Laws and policies are inadequately protecting the people they are meant to serve, according to Michael O’Flaherty, the director of the European Union Agency for Fundamental Rights (FRA). He was commenting on the results of a survey of 25,500 first- and second-generation immigrants and members of ethnic minorities. They were interviewed for the second European Union Minorities and Discrimination Survey.
The news for Finland is particularly worrying. As reported by The Helsinki Times, discrimination against people of Sub-Saharan African descent is particularly common in Finland. Almost a half (45%) of the respondents reported that they have experienced discrimination over the past year and well over a half (60%) that they have experienced discrimination over the past five years.
“The results are a clear confirmation that there’s a lot of racism in Finland,” Kirsi Pimiä, the Non-Discrimination Ombudsman of Finland, stated to Helsingin Sanomat on December 10.
“The researchers said they were shocked by the high ranking of Finland. They found it difficult to believe that there can be so much racism in a welfare state such as Finland.”
A total of 500 people of immigrant and ethnic minority group backgrounds were interviewed for the survey in the capital region, according to Helsingin Sanomat.
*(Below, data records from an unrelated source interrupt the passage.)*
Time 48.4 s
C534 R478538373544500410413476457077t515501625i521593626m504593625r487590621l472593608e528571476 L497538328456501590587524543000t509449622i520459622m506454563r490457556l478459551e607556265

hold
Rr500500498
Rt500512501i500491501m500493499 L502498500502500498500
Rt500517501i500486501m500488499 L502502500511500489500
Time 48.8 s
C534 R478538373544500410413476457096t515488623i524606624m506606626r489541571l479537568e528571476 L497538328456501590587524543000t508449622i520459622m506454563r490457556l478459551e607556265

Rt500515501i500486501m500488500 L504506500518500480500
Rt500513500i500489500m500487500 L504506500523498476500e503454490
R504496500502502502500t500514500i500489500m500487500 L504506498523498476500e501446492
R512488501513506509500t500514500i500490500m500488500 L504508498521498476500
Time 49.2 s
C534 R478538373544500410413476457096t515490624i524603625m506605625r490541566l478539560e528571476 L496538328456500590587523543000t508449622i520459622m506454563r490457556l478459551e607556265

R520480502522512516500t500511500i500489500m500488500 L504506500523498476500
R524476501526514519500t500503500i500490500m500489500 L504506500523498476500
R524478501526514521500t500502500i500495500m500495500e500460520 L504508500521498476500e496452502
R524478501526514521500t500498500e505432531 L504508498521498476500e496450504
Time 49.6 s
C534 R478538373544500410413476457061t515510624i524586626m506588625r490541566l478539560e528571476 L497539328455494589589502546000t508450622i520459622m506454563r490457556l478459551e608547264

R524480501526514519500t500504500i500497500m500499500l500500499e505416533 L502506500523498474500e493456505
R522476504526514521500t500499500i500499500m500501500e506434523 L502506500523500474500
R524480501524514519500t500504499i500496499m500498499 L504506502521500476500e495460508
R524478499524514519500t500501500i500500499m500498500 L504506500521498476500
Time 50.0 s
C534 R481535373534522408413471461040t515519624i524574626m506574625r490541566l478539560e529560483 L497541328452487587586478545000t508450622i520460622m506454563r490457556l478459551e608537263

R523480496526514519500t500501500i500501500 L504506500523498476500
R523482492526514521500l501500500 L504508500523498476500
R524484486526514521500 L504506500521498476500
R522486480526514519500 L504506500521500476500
According to The Helsinki Times, the willingness and ability of respondents to report discrimination, however, appears to vary substantially between member states.
For example, nearly a third (30%) of respondents of Sub-Saharan African descent in Finland said they reported or filed a complaint about the latest incident of discrimination; in Austria, Italy and Portugal, fewer than a tenth of respondents of similar background said they did so.
In a press release, the FRA stressed that discrimination remains a union-wide problem in all areas of life – especially, in job-seeking – in spite of the introduction of anti-discrimination laws at the turn of the millennium. For many, it adds, discrimination is a recurring experience.
The only member state to yield a higher 12-month rate of discrimination against people of Sub-Saharan African descent was Luxembourg (50%). High 12-month rates of discrimination were reported also by North African respondents in the Netherlands (49%) and Roma respondents in Greece (48%) and Portugal (47%).
According to the FRA, this indicates that rights consciousness – including the knowledge and means to complain – varies not only between individual respondents and/or target groups. “It also points to varying degrees of effectiveness of existing laws and policies that aim to counteract discrimination and ensure equality for all in the member states,” concluded the FRA.
The average reporting rate across the union was 12%.